So that's what 25 year olds think about...
Lindizzle,
I just found this pic on a long lost roll of film I had been carrying around in my purse. It made me smile. And, of course, trailer venetian blinds always make for a nice back drop. Ah J-Core. I do miss that girl.
Sorry to hear about your groin. Man, how long have I been waiting for the right time to say that.
Since my return from 1313, it's been pretty busy. On my school agenda right now I am a part of a sketch comedy show, writing a short film to be produced (my first produced work!), writing a tv sitcom pilot, re-writing a feature film, story editing somone else's feature, among a bunch of other weekly reading, journal entries, and re-writing. Bonkers. It's funny cause I was hanging out with my buddy Josh the other night and we are both starting to observe how our fellow students are seriously starting to become unglued. There's a couple people we're sure are in deep depression, a few who now seem to be full-blown addicts, and I'm sure a few eating disorders have surfaced in the class too. If our year at school was a movie, this would be the second act midpoint when our protagonist is at his lowest. Life imitating art? Maybe. Stress reveals itself in fascinating ways. Spring break is still 7 weeks away but everyone's already talking about it like it's our release date from prison or something. Ha ha. And the funny thing? I actually wouldn't want to be anywhere else. It's pretty unforgetable. Although I wouldn't mind transplanting you here. Ryan can come too. Danger, Y-Roc and Wallace are always welcome for guest appearances.
On a completely different note, all my friends decided to grow up this week. My brother, my friend Kim, my cousin Christie, and Binny have all bought property this week in suburbia with their significant others. Like, just this week. And I know the weird thing is that it's probably going to seperate me from these people further. I realize how silly and superficial that sounds, but it just makes me reflect on how different my life is from those of some of my best friends from childhood.
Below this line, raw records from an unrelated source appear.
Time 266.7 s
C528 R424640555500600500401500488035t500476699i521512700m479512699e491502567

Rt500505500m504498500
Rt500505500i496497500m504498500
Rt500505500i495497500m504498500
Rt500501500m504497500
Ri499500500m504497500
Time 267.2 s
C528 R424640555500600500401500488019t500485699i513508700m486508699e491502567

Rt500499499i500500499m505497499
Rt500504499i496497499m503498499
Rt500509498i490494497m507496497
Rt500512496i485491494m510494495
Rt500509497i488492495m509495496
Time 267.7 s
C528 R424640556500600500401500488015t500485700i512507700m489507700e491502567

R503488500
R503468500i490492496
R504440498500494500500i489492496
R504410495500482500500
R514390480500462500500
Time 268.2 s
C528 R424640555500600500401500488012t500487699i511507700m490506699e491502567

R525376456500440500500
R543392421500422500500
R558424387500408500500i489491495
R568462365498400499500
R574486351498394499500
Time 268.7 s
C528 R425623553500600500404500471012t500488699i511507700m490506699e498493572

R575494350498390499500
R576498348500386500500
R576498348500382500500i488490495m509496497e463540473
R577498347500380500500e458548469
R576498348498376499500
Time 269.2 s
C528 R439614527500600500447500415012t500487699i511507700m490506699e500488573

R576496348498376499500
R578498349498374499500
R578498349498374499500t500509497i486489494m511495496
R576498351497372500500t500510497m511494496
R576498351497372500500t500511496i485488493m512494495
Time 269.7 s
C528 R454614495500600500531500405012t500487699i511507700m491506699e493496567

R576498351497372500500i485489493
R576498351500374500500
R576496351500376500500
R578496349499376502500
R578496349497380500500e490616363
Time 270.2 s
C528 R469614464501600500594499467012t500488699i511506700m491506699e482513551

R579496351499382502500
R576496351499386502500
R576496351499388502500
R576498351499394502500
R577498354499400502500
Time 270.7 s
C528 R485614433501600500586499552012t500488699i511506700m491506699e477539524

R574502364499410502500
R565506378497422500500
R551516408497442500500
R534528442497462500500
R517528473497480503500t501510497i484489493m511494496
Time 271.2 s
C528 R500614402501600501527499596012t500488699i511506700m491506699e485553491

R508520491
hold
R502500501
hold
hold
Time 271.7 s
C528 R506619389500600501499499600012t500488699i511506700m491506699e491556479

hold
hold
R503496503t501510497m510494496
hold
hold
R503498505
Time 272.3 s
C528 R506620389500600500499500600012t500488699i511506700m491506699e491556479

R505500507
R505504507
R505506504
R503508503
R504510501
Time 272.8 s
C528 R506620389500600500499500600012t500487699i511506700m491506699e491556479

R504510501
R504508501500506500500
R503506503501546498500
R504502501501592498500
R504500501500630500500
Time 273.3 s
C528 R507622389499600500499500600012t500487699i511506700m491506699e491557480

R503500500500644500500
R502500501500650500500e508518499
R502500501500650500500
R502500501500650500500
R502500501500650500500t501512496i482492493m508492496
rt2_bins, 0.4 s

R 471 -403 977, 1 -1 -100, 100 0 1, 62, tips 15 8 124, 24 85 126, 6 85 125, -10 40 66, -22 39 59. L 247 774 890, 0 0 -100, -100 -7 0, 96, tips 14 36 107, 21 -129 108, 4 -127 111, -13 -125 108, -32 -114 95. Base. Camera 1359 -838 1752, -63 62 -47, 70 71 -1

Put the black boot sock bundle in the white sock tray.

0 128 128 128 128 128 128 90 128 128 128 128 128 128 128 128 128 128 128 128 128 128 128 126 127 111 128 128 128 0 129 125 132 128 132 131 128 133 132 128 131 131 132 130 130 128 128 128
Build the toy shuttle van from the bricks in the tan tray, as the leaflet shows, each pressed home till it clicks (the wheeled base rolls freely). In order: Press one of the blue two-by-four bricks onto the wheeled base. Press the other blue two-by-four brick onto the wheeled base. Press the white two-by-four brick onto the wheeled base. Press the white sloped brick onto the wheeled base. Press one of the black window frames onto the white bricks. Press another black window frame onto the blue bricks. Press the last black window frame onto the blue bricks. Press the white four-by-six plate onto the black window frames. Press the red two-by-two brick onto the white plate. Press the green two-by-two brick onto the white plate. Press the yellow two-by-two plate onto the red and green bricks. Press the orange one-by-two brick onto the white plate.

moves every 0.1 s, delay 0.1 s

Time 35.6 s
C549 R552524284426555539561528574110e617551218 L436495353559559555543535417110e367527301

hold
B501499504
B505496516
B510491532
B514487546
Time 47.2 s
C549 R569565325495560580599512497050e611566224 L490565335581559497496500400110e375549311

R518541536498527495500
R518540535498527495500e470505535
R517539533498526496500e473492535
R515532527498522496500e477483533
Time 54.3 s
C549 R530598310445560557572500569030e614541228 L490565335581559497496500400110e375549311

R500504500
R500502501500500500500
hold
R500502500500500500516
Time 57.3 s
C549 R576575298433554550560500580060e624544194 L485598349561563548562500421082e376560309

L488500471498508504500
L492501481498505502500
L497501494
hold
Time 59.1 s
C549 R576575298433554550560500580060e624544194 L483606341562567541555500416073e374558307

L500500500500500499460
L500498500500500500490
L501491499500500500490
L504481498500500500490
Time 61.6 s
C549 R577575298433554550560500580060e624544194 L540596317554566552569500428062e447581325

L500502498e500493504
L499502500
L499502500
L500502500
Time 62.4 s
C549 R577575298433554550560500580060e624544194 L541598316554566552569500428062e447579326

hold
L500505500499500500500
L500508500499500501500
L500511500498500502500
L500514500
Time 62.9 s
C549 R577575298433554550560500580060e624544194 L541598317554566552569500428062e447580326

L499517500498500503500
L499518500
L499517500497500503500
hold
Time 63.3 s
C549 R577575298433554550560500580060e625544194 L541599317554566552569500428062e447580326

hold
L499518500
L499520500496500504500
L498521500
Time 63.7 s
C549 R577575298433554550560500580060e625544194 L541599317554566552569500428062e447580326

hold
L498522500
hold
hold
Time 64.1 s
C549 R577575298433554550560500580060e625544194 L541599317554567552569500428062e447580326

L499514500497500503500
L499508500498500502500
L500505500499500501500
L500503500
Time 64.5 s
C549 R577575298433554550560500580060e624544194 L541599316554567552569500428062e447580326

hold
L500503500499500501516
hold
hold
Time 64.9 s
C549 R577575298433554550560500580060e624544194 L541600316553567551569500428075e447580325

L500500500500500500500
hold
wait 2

I don't think it's the idea of buying property that makes me feel this way. I would love to do that as soon as I get out of school. I'd love to buy this place from my parents. I think it's the fact that I know they're in for the long haul. They're snuggling in. And don't get me wrong, I love snuggling. It's safe. It's secure. It's warm. These are all wonderful things. But the thing about snuggling is, is that if I do too much of it I will eventually lose the desire to get out of bed. And I'm not ready to go to bed just yet.
Keep on Rocking in the E world. And Charlie, it's good to have you back. Your wit and charm has been sorely missed. Nooman did not pick up any of that slack. Ha ha.